Diversify your search results

There are a number of ranking options that are designed to increase the diversity of the result set. These result diversification options can be used to reduce the likelihood of result sets being flooded by results from the same website, data source etc.

There are some limitations that apply to the different diversity modes if you attempt to use them concurrently.

If either Same title suppression or Near-duplicate (very similar) title suppression are enabled and affect the ranking of a document, then diversification processing stops and the following diversification modes are not applied:

If Same title suppression or Near-duplicate (very similar) title suppression and both enabled and triggered, only the larger of the two penalties will be applied.

Result diversification is automatically disabled if you enable result collapsing.

Same site suppression

Each website has a unique information profile and some sites naturally rank better than others. Search engine optimization (SEO) techniques assist with improving a website’s natural ranking.

Same site suppression can be used to downweight consecutive results from the same website resulting in a more diverse set of search results.

Same site suppression is configured by setting the following ranking options:

  • SSS: controls the depth of comparison (in the URL) used to determining what a site is.
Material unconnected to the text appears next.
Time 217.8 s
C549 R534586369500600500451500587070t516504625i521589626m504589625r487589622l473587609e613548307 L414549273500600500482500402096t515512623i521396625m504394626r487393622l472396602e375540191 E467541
This corresponds to the depth of the URL (or the number of sub-folders in a URL). Note: SSS=10 is a special case and suppresses by organization.

    • Range: 0-1000

    • SSS=0 - no suppression (default)

    • SSS=2 - site name + first level folder

    • SSS=10 - suppress by organization domain - this attempts to suppress based on the part of the domain that is likely to be controlled by a single entity such as a company or government agency. e.g. whitehouse.gov, defence.gov.au, acme.co.uk.

  • SameSiteSuppressionExponent: Controls the downweight penalty applied. Larger values result in greater downweight.

    • Range: 0.0 - unlimited (default = 0.5)

    • Recommended value: between 0.2 and 0.7

  • SameSiteSuppressionOffset: Controls how many documents are displayed beyond the first document from the same site before any downweight is applied.

    • Range: 0-1000 (default = 0)

    • sss_defeat_pattern: URLs matching the simple string pattern are excluded from same site suppression.

Example:

query_processor_options= -SSS=3 -SameSiteSuppressionExponent=0.6 -SameSiteSuppressionOffset=2 -sss_defeat_pattern=Media

Same meta suppression

Downweights subsequent results that contain the same value in a specified metadata field. Same meta suppression is controlled by the following ranking options:

  • same_meta_suppression: Controls the downweight penalty applied for consecutive documents that have the same metadata field value.

    • Range: 0.0-1.0 (default = 0.0)

    • meta_suppression_field: Controls the metadata field used for the comparison. Note: only a single metadata field can be specified.

Example:

query_processor_options= -same_meta_suppression=0.7 -meta_suppression_field=subject

Same collection suppression

Downweights subsequent results that come from the same data source. This provides similar functionality to the search package data source component weighting above and could be used in conjunction with it to provide an increased influence. Same collection suppression is controlled by the following ranking options:

  • same_collection_suppression: Controls the downweight penalty applied for consecutive documents that reside in the same data source.

    • Range: 0.0-1.0 (default = 0.0)

Example:

	query_processor_options= -same_collection_suppression=0.45

Same title suppression

Downweights subsequent results that contain the same title. Same title suppression is controlled by the following ranking options:

  • title_dup_factor: Controls the downweight penalty applied for consecutive documents that have the same title value.

    • Range: 0.0-1.0 (default = 0.5)

      Setting this value to 1.0 has the effect of disabling same title suppression.

Example:

query_processor_options= -title_dup_factor=0.63

Near-duplicate (very similar) title suppression

Downweights subsequent results that contain near-duplicate (very similar) title. Near-duplicate title suppression is controlled by the following ranking options:

  • near_dup_factor: Controls the downweight penalty applied for consecutive documents that have a near-duplicate title.

    • Range: 0.0-1.0 (default = 0.5)

      Setting this value to 1.0 has the effect of disabling near-duplicate title suppression.

Example:

query_processor_options= -near_dup_factor=0.63

Result collapsing

Result diversification is automatically disabled if you enable result collapsing.

While not a ranking option, result collapsing can be used to effectively diversify the result set by grouping similar result items together into a single result.

Results are considered to be similar if:

  • They share near-identical content

  • They have identical values in one or a set of metadata fields.

Result collapsing requires a configuration that affects both the indexing and query time behaviour of Funnelback.